I really didn’t feel anything noticeably different that night, or the day after. I was real thirsty, I couldn’t get enough water to quench me, I wasn’t nauseous….I just felt weird. Like I was stoned or something. I just sat around and did sodoku. Then the earthquake…I thought I was gonna get sick from the rolling around…
Well here it is 4 days after my first chemo day and I am starting to notice a few things. Last night my legs were killing me. The pain in my bones kept me up the whole night. Another thing I’ve noticed is I can’t taste anything. I guess this is when things will start getting weird huh? Now I’m also starting to feel a little nausea. Especially when I smell the neighbors cooking. Smells like dog.

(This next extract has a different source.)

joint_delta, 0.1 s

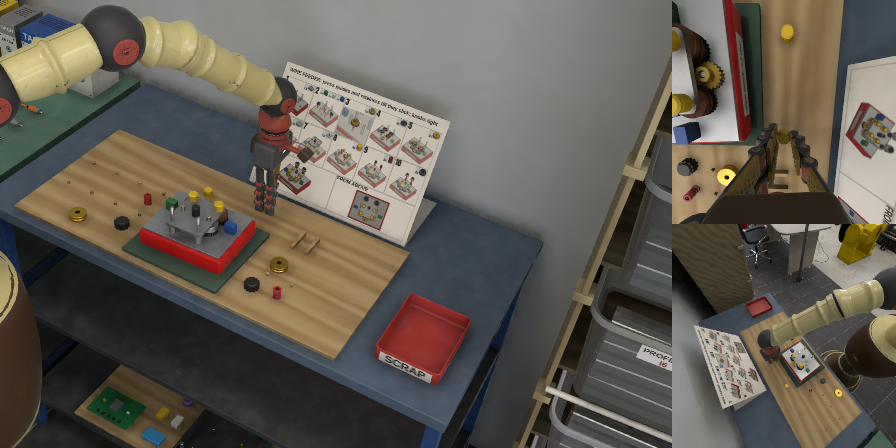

check in on me to see how I’m doing…..I’ll keep in touch! Gonna throw up now….


I had my surgery the first of this month. I guess that was the easy part of this new challenge in my life. Everything has happened so fast, my head still spins when I think about how little time has passed since I was diagnosed with breast cancer. June 10th…
I have a couple new scars to add to my heart shaped one: A crescent moon on one breast and an ugly 2 inch scar under my arm where they took out the lymph nodes. That one hurt the most. For the first few days after the surgery I was drugged up because it was hard for me to move around without being in pain. It was hard to breathe, I couldn’t sit up. Thank God for my mom, she stayed to take care of me. And most importantly, fed me my pills.
Now it’s 2 weeks since my surgery and my stitches are gone and I’m feeling a little more like myself, I know I still have chemo and radiation coming up, but knowing the cancer is out makes me feel a little lighter.
When I look in the mirror now, I still look like the same person, feel the same, but I can see the scars. When I see them, I remember the pain, I feel my fear return and my scars remind me….I have a long road ahead of me. I don’t know what I can do to make this easier, I just know that I have to. And this will be very hard for me to do.